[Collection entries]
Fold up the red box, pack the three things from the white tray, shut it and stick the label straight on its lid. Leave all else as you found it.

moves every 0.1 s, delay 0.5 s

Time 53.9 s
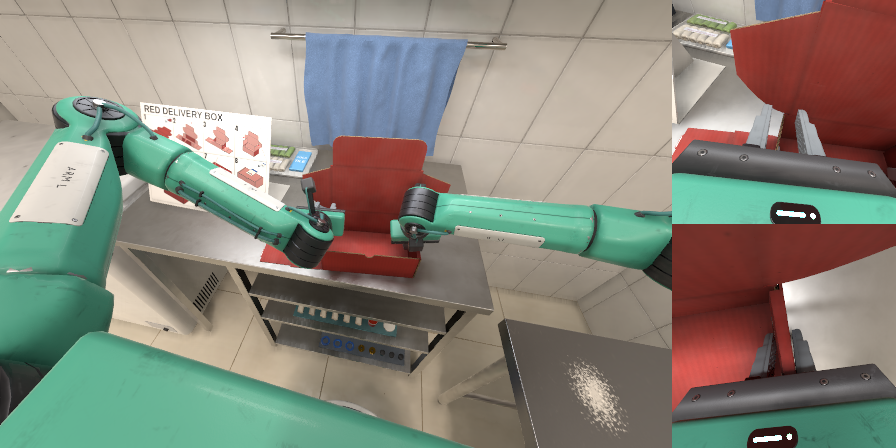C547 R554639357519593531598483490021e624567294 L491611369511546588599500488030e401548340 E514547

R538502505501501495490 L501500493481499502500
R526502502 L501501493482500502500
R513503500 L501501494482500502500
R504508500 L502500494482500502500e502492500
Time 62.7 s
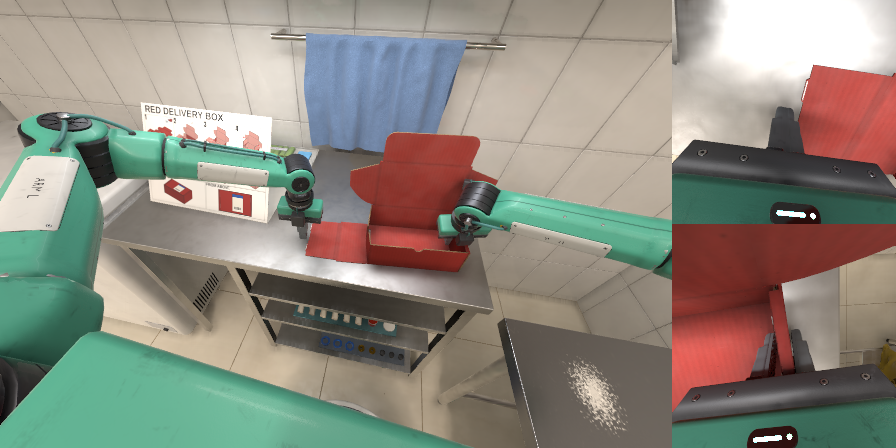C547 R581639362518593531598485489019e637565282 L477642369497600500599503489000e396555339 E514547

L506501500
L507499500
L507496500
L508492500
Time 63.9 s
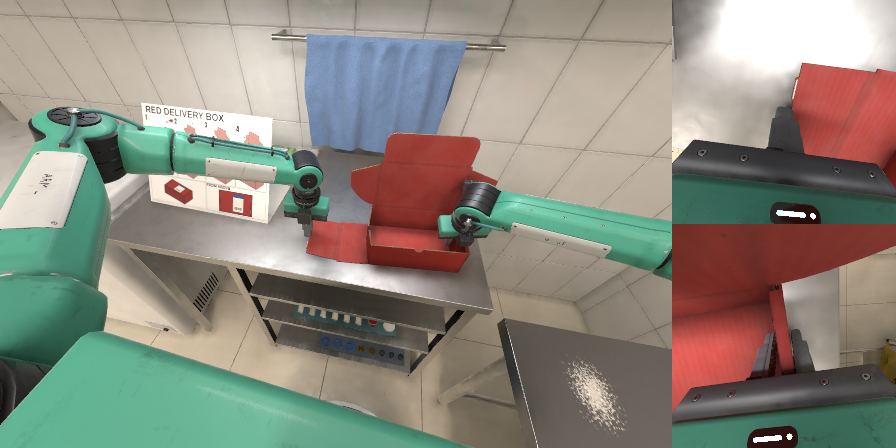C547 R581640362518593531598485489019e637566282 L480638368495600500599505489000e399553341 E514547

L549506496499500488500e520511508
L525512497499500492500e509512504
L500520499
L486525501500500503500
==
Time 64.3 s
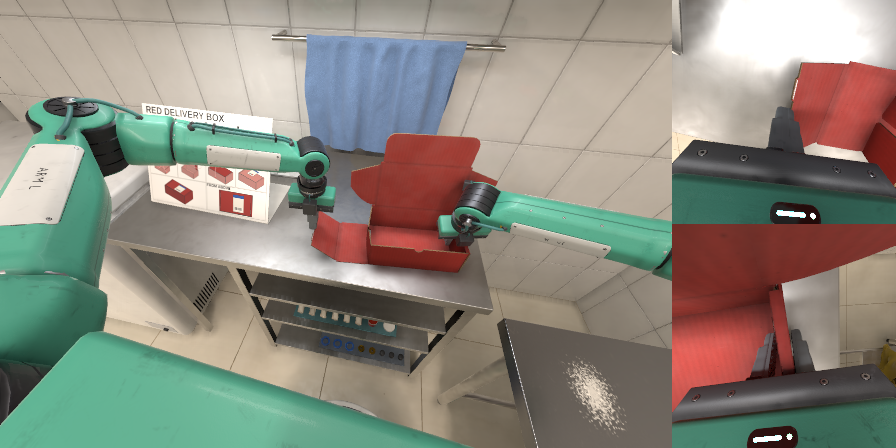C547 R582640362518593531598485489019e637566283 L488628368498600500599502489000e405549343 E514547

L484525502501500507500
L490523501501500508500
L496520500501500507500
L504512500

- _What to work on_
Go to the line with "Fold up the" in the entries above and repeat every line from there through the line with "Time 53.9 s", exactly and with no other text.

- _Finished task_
Fold up the red box, pack the three things from the white tray, shut it and stick the label straight on its lid. Leave all else as you found it.

moves every 0.1 s, delay 0.5 s

Time 53.9 s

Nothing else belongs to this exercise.